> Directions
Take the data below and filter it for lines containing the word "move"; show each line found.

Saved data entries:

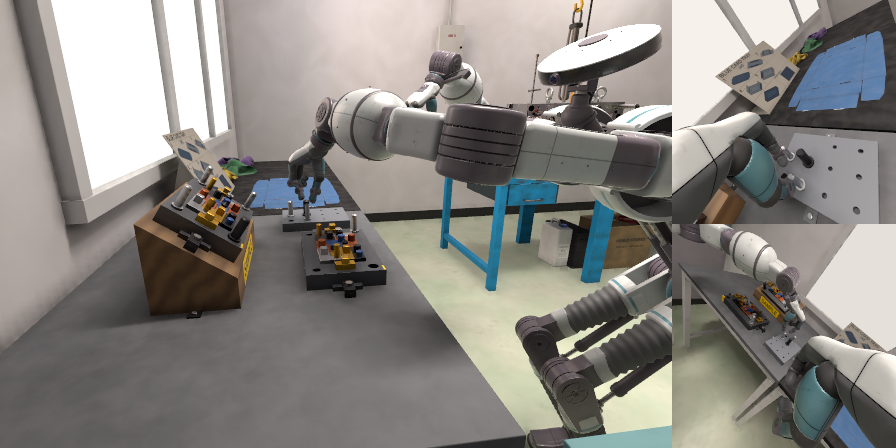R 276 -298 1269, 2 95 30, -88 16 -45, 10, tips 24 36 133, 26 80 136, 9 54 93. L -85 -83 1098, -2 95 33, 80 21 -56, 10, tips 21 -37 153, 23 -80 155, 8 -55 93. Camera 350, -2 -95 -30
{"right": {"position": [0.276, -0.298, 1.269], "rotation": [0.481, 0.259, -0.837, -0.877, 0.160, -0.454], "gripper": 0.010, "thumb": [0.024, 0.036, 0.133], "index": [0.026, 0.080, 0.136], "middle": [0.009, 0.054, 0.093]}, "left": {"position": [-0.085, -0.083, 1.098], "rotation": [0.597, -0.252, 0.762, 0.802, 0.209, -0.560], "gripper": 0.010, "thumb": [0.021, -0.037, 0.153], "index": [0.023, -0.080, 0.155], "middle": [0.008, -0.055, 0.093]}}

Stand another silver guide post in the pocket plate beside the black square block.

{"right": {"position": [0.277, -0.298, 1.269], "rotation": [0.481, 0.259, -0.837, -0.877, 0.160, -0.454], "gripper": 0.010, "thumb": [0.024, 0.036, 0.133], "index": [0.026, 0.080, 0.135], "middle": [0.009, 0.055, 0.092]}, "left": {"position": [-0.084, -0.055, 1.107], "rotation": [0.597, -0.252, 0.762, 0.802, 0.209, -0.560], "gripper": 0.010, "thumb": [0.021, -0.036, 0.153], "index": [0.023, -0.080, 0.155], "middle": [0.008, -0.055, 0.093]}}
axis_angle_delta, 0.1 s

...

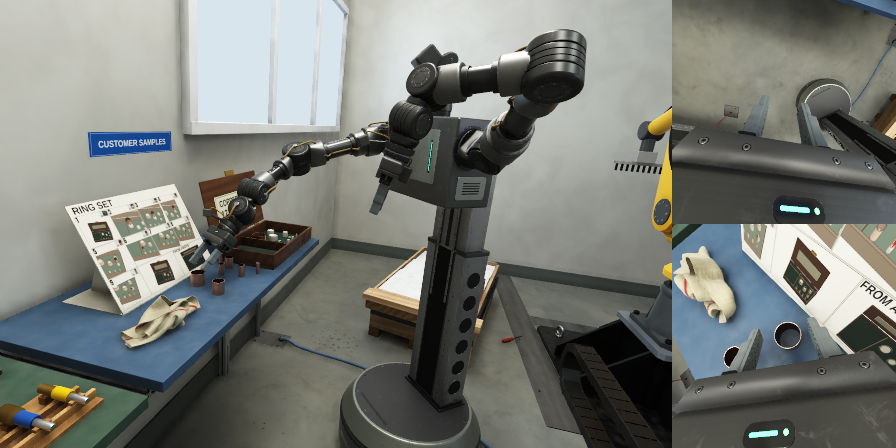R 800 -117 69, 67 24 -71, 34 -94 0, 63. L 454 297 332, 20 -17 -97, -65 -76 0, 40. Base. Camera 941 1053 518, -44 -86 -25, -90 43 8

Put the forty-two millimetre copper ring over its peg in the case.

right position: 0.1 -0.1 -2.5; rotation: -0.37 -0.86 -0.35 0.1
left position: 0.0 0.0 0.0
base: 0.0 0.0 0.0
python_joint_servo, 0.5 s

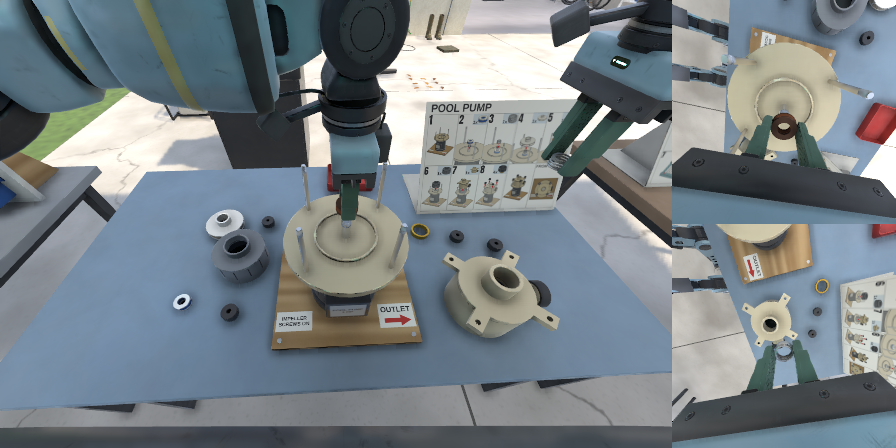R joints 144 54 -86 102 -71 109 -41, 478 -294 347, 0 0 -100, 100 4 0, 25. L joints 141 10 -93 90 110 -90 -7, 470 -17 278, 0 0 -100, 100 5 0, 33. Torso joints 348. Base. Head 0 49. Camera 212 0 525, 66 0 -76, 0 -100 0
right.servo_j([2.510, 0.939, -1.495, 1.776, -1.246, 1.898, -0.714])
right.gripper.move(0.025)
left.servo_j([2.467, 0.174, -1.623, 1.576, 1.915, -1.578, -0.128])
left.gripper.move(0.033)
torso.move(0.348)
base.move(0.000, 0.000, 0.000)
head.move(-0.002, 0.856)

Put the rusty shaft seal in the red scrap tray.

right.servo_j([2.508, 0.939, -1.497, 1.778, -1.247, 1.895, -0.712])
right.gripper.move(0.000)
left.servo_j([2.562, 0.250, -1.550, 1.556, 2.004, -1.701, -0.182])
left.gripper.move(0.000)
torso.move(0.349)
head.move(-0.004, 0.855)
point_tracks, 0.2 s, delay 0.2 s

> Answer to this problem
right.gripper.move(0.025)
left.gripper.move(0.033)
torso.move(0.348)
base.move(0.000, 0.000, 0.000)
head.move(-0.002, 0.856)
right.gripper.move(0.000)
left.gripper.move(0.000)
torso.move(0.349)
head.move(-0.004, 0.855)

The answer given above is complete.